Before a potential customer contacts you, they have done their research and added you to their shortlist. This means there’s probably only a handful of questions separating you from their business. Make sure you ask them “What questions do you have?”
Creating the space for your customer to ask questions lets them address their concerns about how your business can work in their unique situation, enables you to see what factors are affecting their decision, and allows you the opportunity to give the customer confidence in your company.
1. Address Concerns
While this prospective client may look like all of your other customers, they will have questions that are unique to their business. They may be looking for a new vendor or be new to the industry. Wherever they are on the spectrum, make sure they have time to ask their questions, so you can give them the answers they need.

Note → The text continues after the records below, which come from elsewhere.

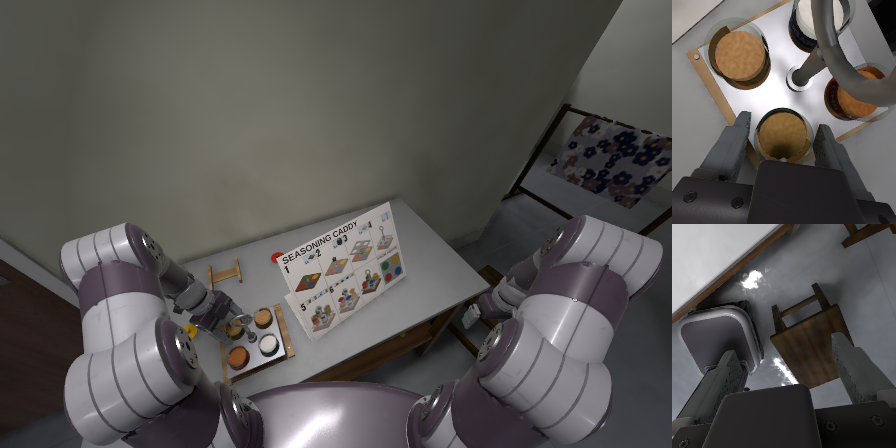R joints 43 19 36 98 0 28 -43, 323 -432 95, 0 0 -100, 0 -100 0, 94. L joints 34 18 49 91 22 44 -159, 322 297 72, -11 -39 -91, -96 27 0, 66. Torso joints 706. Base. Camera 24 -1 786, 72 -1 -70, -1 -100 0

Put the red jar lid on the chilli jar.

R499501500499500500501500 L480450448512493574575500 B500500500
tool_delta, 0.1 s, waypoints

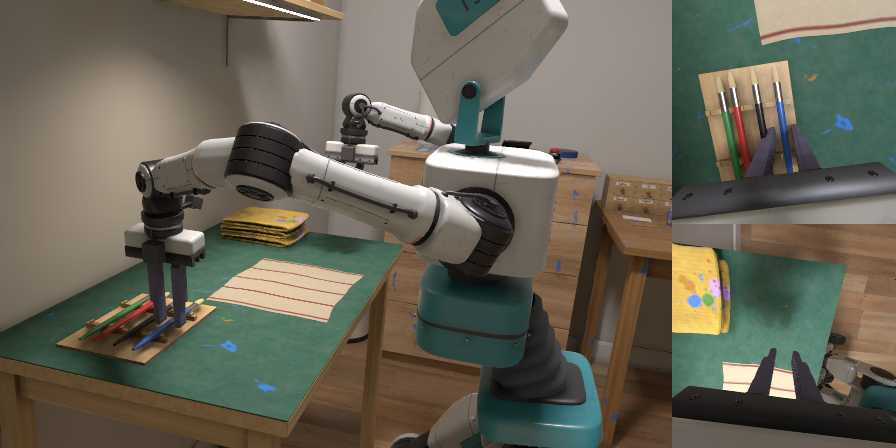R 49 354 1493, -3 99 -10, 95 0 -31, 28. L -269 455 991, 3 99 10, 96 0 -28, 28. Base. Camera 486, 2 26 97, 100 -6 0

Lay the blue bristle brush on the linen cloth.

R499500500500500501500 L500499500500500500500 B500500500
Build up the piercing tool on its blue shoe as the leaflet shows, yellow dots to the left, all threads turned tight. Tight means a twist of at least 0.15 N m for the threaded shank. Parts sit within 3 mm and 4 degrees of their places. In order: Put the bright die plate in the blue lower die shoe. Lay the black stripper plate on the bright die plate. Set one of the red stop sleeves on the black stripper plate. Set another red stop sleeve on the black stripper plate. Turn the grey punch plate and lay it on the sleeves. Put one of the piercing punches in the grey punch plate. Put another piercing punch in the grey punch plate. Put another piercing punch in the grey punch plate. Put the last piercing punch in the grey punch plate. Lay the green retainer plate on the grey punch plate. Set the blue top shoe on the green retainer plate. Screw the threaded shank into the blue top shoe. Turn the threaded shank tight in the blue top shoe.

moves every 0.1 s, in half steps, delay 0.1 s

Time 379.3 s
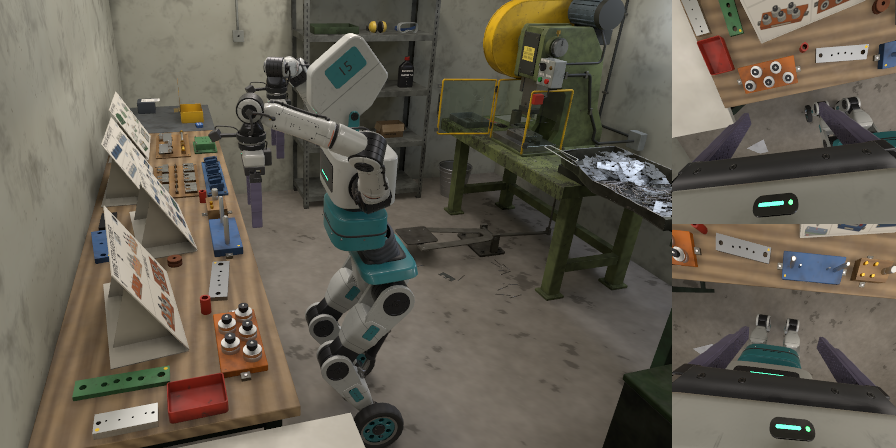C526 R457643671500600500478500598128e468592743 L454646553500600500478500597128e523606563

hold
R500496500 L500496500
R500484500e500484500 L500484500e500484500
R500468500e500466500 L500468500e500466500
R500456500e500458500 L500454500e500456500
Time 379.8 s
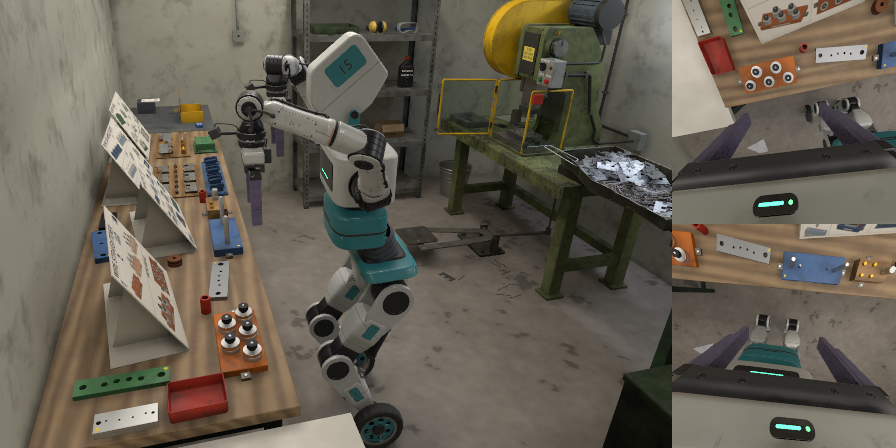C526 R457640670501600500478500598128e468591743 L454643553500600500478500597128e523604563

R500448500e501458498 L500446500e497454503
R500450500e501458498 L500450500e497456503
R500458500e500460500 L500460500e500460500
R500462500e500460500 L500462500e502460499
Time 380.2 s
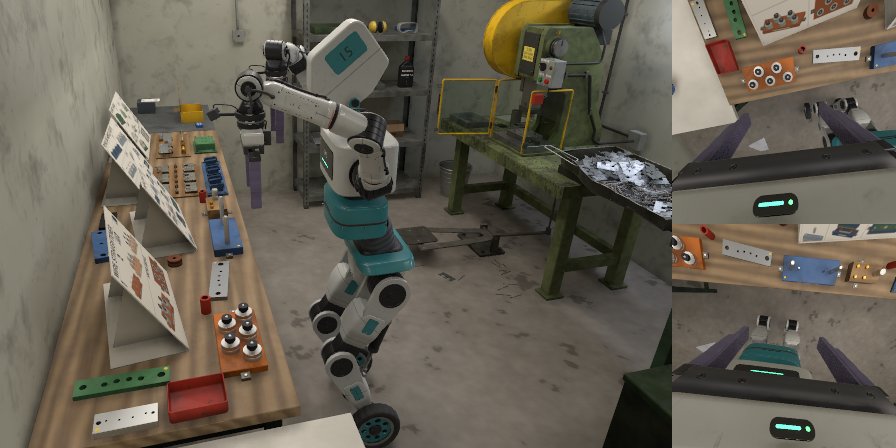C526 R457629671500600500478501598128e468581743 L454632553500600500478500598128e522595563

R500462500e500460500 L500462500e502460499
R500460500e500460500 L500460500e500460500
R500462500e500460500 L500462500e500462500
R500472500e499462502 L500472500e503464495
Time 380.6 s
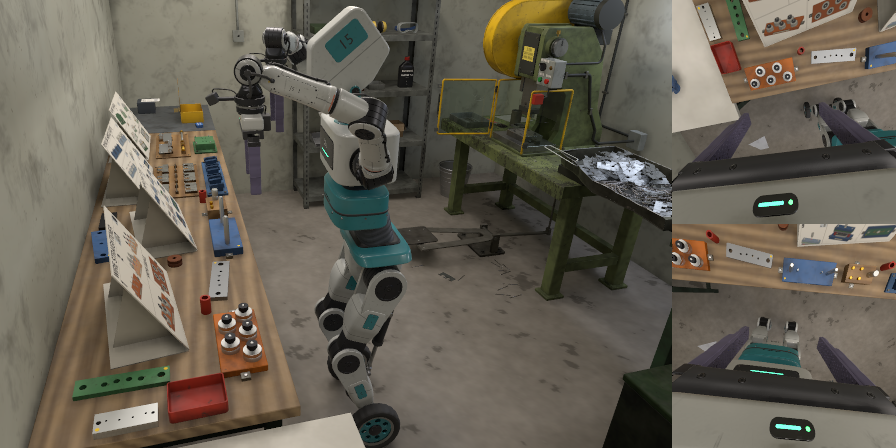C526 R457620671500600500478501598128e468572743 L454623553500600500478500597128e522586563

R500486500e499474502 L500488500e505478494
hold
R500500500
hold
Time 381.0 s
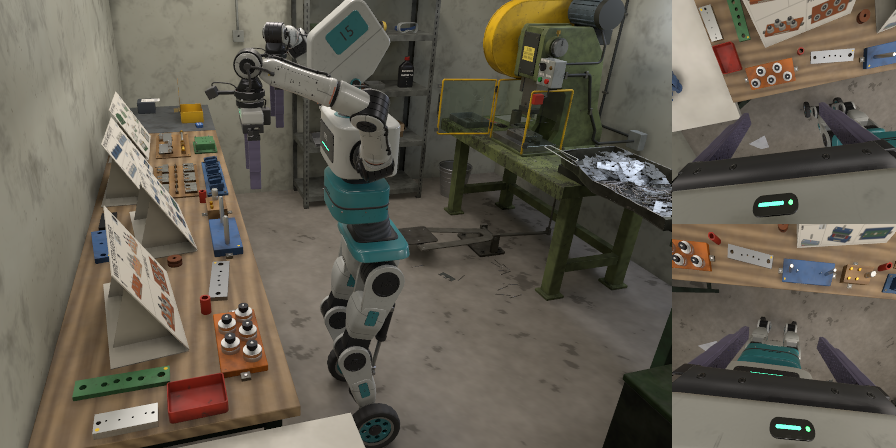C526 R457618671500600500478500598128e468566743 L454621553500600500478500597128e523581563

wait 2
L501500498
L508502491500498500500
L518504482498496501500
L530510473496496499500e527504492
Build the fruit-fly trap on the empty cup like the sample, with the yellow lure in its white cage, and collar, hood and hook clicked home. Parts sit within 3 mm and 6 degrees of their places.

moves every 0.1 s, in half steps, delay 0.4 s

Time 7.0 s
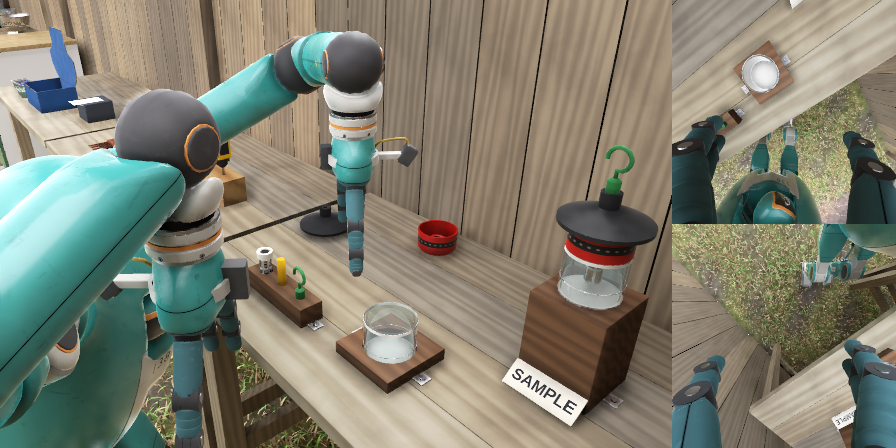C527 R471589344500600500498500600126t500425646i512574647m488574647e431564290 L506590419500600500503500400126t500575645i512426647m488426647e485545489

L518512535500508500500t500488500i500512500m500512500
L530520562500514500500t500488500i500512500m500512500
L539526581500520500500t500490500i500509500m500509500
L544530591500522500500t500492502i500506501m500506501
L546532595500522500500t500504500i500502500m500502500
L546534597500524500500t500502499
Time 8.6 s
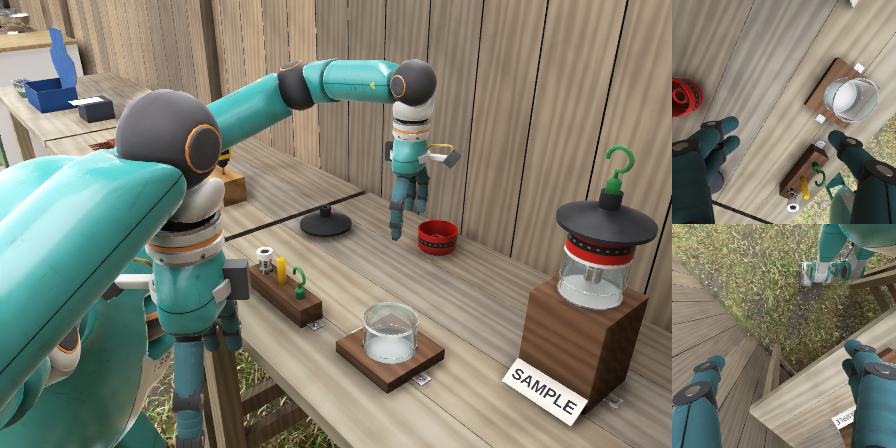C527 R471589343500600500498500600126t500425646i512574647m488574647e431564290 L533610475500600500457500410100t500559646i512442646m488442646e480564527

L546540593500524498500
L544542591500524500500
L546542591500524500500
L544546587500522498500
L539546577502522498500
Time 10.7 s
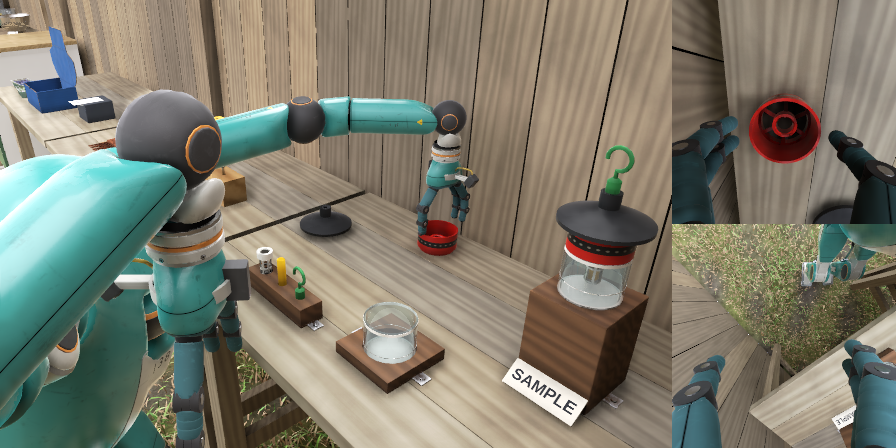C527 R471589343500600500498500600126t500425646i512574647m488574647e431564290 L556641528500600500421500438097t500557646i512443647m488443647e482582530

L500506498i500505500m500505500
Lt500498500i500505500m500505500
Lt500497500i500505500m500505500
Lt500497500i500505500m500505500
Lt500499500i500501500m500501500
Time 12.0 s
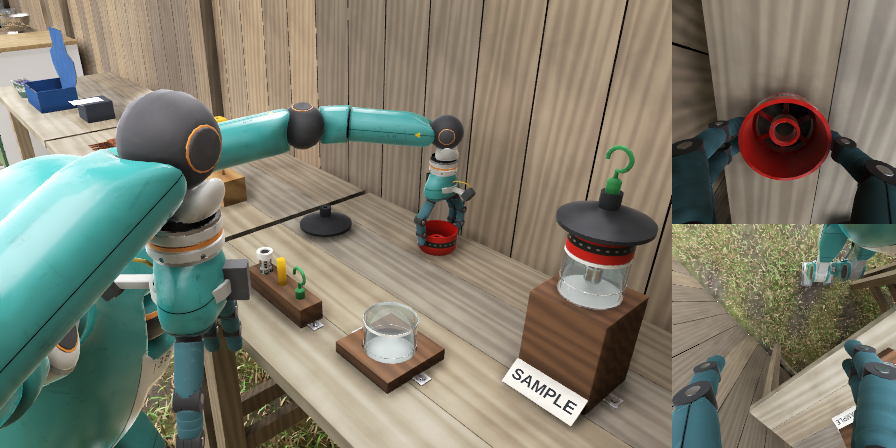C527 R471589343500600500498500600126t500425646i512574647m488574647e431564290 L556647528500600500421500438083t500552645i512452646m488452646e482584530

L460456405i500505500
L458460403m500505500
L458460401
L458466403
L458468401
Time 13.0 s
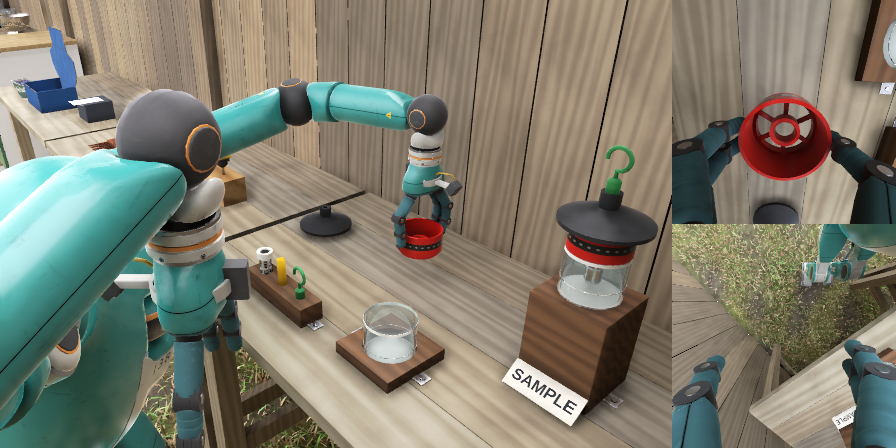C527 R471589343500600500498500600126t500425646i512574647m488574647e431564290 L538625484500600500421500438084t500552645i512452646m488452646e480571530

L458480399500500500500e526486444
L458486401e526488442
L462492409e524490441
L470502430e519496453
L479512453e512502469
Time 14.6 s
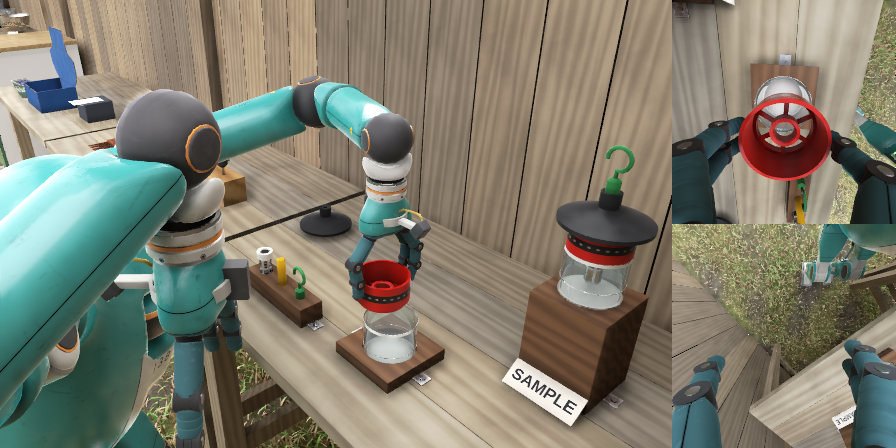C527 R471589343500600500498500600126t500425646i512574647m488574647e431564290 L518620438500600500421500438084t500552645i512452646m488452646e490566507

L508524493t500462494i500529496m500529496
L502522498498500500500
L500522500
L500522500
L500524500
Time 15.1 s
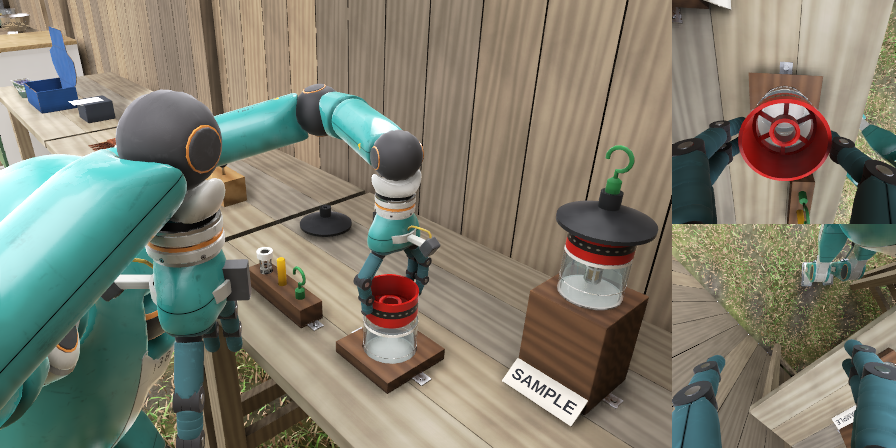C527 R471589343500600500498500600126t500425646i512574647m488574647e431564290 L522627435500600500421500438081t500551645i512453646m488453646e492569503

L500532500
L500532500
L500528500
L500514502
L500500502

If you don’t ask for their questions, they may make assumptions or walk away with misinformation that could negatively impact their decision. Plus, allowing them to share their concerns, gives you the opportunity to let them know they matter to you, and you want to help them.
2. Identify Decision Factors
If you pay close attention to the questions your potential customer is asking, you’ll notice factors that are weighing in on their decision. For example, if they ask a lot of questions about pricing, they may be working with a tight budget or a large order. If they ask about turn around times and expected due dates, they may be on a tight timeline. Extremely detailed questions may reveal areas where they’ve run into issues in the past.
As you listen to their questions, look for the signs they are revealing. This will allow you to address the important factors affecting their decision, and even if you can’t meet their price point or deadline, it’s better for everyone if you identify and address it early on.
3. Build Confidence
With each question you address, you are building the prospect’s trust and confidence in your company. You are removing the barriers from their “Yes.” Even saying “I’m not sure, let me find out” or “Give me some time, and I’ll get that answer to you this week” lets them know you care about their questions and sincerely want to do business with them. Working to find the answers they need, helps your potential client get to their informed decision sooner.